Pour Bernard Esambert (X54), ancien conseiller industriel et scientifique de Georges Pompidou, , « le concept de politique industrielle est de nouveau à la mode » et  « la politique industrielle de Georges Pompidou peut nous éclairer sur les voies à suivre ». Quels sont les grands axes de cette politique ? C’est d’abord une consolidation du tissu industriel, avec de nombreuses fusions qui permettent la constitution des groupes puissants comme Saint-Gobain-Pont-à- Mousson, Thomson, CGE, Rhône- Poulenc, ATO, Creusot-Loire, Babcok- Five, SNIAS, Le Nickel. Une bonne parte des actuels membres du CAC 40 sont nés à cette époque. Parallèlement, la petite et la moyenne industries, source de créativité et de dynamisme et vivier de la grande, ne sont pas négligées avec la création de l’Institut du développement industriel, la nomination, pour la première fois, d’un secrétaire d’État à la Petite et à la Moyenne Industrie.
Le Président lui-même s’implique dans la politique industrielle, et encourage les exportations. Ainsi, pour la première fois, une quinzaine de grands industriels l’accompagnent à Moscou à l’occasion d’un de ses déplacements en Union soviétique. Le politique industrielle pompidolienne, ce sont aussi des  volonté de rattrapage dans les domaines où la France est en retard ( les télécommunications, notamment les commutateurs).  C’est la volonté d’indépendance dans des domaines identifiés comme critiques, et des programmes ambitieux et de  très beaux succès dont nous bénéficions encore aujourd’hui : le nucléaire, pour s’extraie de la dépendance pétrolière, avec Framatome, qui appuyé par EDF, se libère de sa dépendance technique vis-à-vis des licences américaines ;  l’aéronautique, où ,  après bien des ratés, les industries française et allemande s’associent pour donner un successeur au Boeing 727, à la Caravelle et au Trident, et c’est le décollage d’l’Airbus ; C’est enfin le spatial, où, après l’échec de la fusée Europa II en 1972, les Européens se retrouvent sans perspectives et sans lanceurs , et ce sera l’envol d’Ariane.
Au crédit également de la politique pompidolienne, M. Esambert place la création d’un secrétaire d’État à la Petite et à la Moyenne Industrie et aussi le  premier ministère de l’environnement ; l’ordonnance de 1967 sur l’intéressement des salariés ; et surtout, un effort ambitieux de recherche, à la fois public et privé, qui mène le budget global de recherche français à près de 3 % du PIB, objectif encore proposé récemment par  l’agenda de Lisbonne pour l’Europe de la connaissance, et dont nous nous éloignons années après années, renoncement après renoncement.

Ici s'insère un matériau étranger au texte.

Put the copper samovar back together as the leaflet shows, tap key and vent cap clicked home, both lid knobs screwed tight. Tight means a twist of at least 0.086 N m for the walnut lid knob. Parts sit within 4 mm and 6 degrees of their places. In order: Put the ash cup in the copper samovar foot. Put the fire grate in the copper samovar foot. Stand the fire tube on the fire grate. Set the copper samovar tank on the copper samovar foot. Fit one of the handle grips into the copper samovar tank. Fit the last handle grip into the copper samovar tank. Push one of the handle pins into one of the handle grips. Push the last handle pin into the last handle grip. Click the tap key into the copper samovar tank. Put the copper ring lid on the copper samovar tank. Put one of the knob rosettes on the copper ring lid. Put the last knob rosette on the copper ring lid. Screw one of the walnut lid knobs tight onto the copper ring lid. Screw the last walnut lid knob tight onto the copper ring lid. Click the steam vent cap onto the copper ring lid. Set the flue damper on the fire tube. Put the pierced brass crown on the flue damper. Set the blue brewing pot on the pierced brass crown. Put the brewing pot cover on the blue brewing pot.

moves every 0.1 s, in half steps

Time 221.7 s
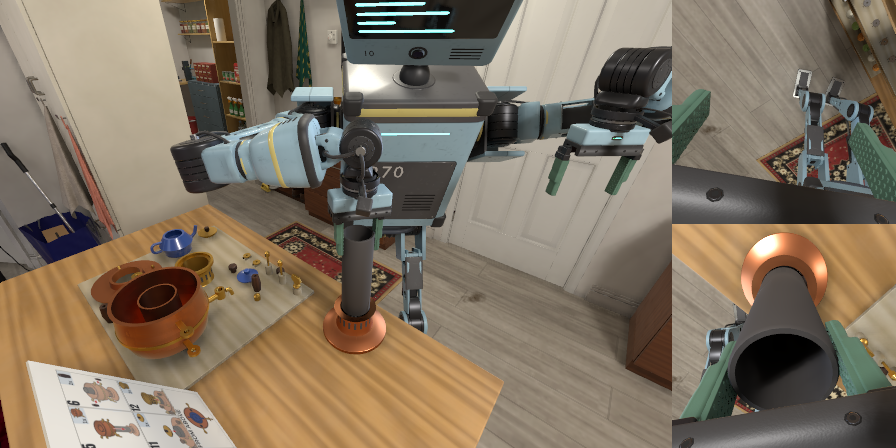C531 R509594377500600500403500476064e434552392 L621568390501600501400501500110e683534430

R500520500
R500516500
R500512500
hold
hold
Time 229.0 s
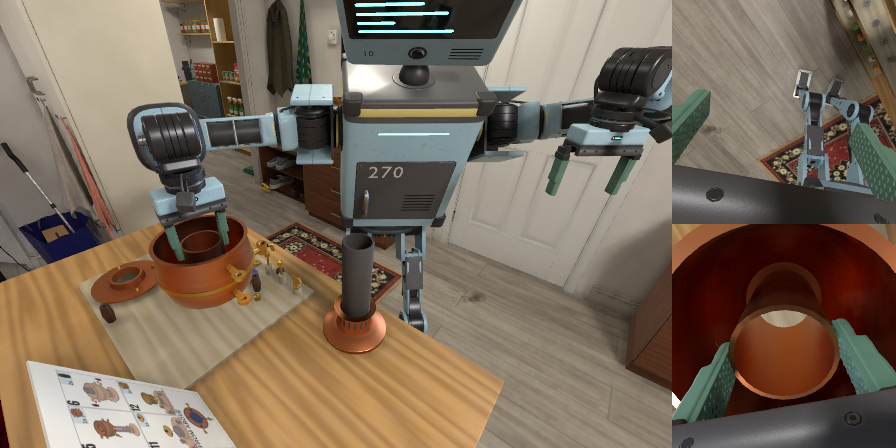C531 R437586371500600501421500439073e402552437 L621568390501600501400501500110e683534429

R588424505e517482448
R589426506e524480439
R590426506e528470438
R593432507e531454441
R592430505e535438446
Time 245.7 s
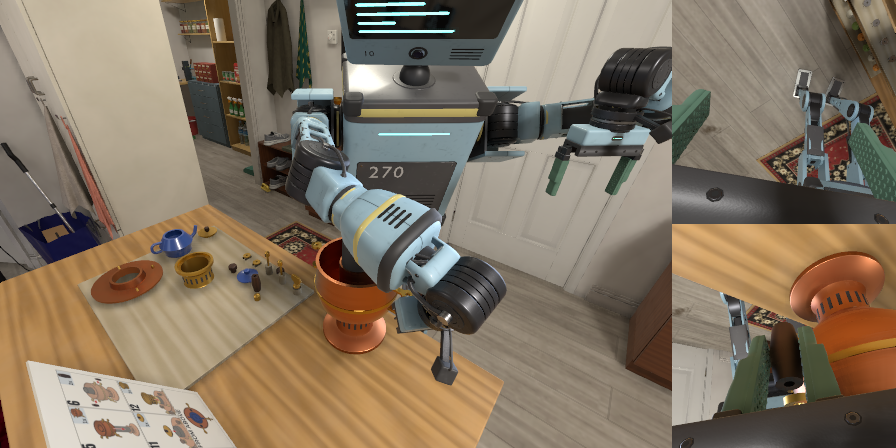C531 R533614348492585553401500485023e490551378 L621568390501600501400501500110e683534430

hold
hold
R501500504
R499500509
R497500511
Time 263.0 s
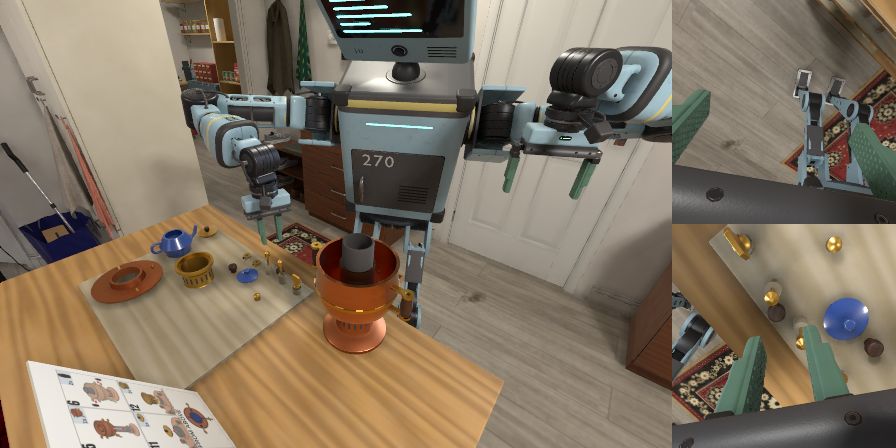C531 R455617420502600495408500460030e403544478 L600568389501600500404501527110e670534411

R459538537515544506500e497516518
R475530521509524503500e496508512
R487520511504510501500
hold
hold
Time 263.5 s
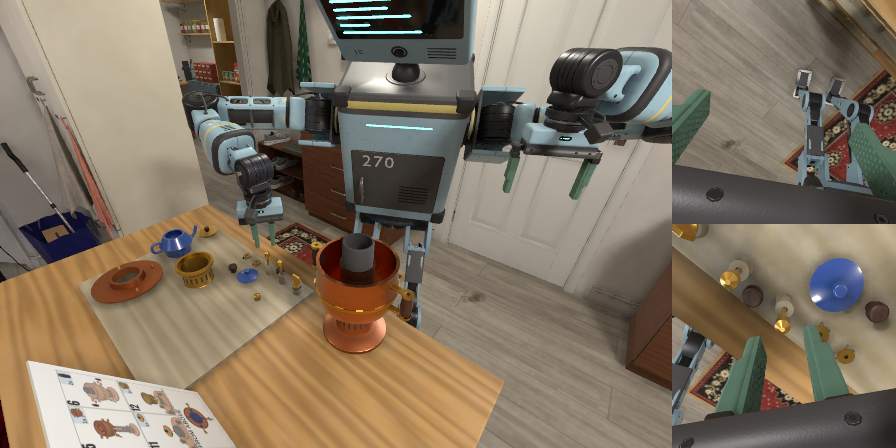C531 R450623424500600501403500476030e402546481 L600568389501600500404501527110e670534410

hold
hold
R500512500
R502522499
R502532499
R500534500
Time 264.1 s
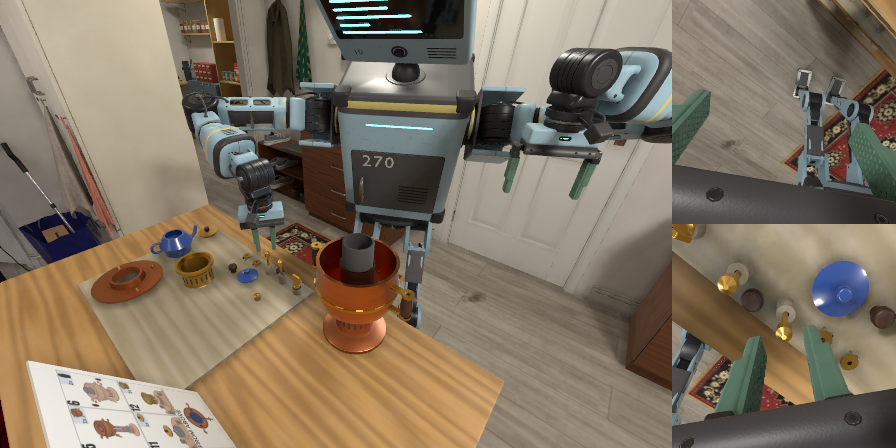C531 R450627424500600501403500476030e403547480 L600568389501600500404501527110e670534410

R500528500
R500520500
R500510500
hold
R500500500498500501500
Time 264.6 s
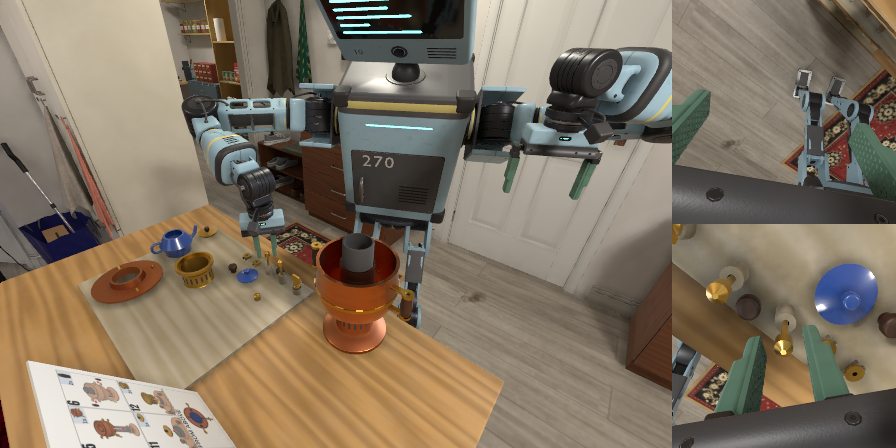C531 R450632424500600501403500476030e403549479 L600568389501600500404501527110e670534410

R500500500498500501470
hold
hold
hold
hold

Bref, pour M. Esambert, la politique industrielle de George Pompidou reste un modèle à méditer
La fin de la politique industrielle ?
Jean Peyrelevade (X58) se montre beaucoup plus négatif sur le rôle de l’Etat dans la politique industrielle : « La France est, dans sa tête, encore colbertiste. Mieux vaudrait que, sans tarder, elle échappe à l’emprise du passé. L’État ne peut plus être un acteur direct du monde industrie. L’Etat peut-il encore, comme acteur direct, participer à la construction d’une économie industrielle ? Autrefois joué par intermittence, ce rôle est devenu impossible. L’État n’a plus aujourd’hui la capacité d’être un acteur direct de l’industrialisation. Cela pour plusieurs raisons.
La première, à elle seule décisive, est qu’il n’a plus d’argent. Que peut-il alors apporter ? Son imperium, sa puissance politique ? Ces arguments, quoi qu’il en coûte aux représentants du souverainisme, n’ont plus de poids… nous n’avons pas besoin d’un État industriel. »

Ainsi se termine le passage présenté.